Entanglement in many-body eigenstates of quantum-chaotic quadratic Hamiltonians

In a recent Letter [Phys. Rev. Lett. 125, 180604 (2020)], we introduced a closed-form analytic expression for the average bipartite von Neumann entanglement entropy of many-body eigenstates of random quadratic Hamiltonians, namely, of Hamiltonians whose single-particle eigenstates have random coefficients in the position basis. A paradigmatic Hamiltonian for which the expression is valid is the quadratic Sachdev-Ye-Kitaev (SYK2) model in its Dirac fermion formulation. Here we show that the applicability of our result is much broader.

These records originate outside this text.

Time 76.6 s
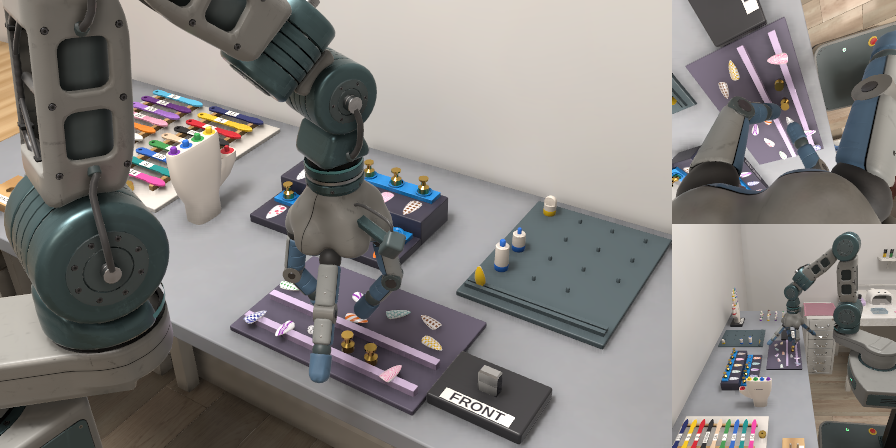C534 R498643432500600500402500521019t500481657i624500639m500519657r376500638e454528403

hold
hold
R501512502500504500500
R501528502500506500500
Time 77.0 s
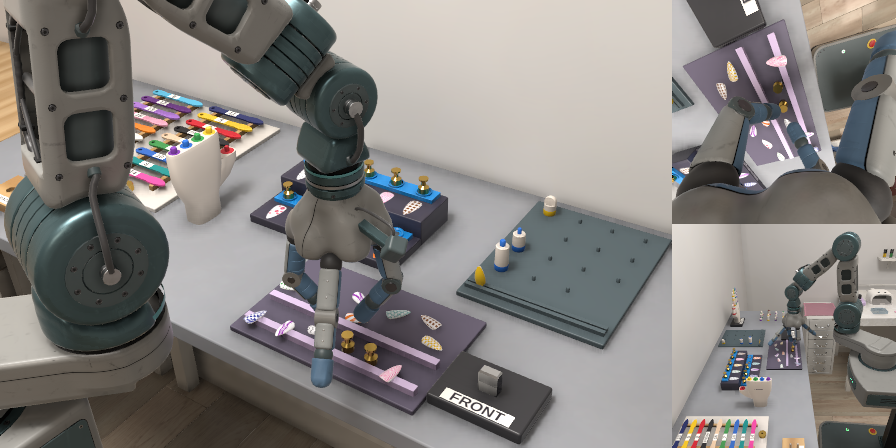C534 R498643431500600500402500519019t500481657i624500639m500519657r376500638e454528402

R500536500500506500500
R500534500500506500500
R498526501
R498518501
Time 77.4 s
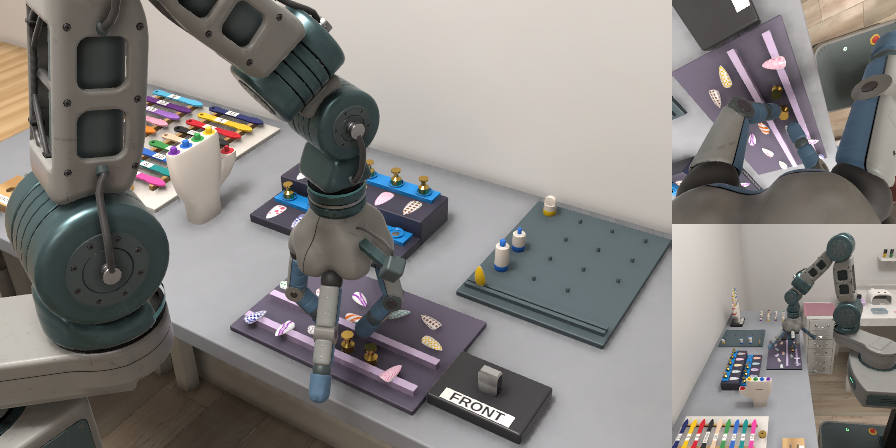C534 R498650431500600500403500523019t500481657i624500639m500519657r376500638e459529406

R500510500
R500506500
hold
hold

Most prominently, it is also relevant for local Hamiltonians such as the three-dimensional (3D) Anderson model at weak disorder. Moreover, it describes the average entanglement entropy in Hamiltonians without particle-number conservation, such as the SYK2 model in the Majorana fermion formulation and the 3D Anderson model with additional terms that break particle-number conservation. We extend our analysis to the average bipartite second Renyi entanglement entropy of eigenstates of the same quadratic Hamiltonians, which is derived analytically and tested numerically. We conjecture that our results for the entanglement entropies of many-body eigenstates apply to quadratic Hamiltonians whose single-particle eigenstates exhibit quantum chaos, which we refer to as quantum-chaotic quadratic Hamiltonians.

Automated summary

The study presents an analytic expression for the entanglement entropy of many-body eigenstates of random quadratic Hamiltonians, and explores its applicability to local Hamiltonians and those without particle-number conservation. The results provide new theoretical support and extensions for understanding entanglement entropy in quantum systems.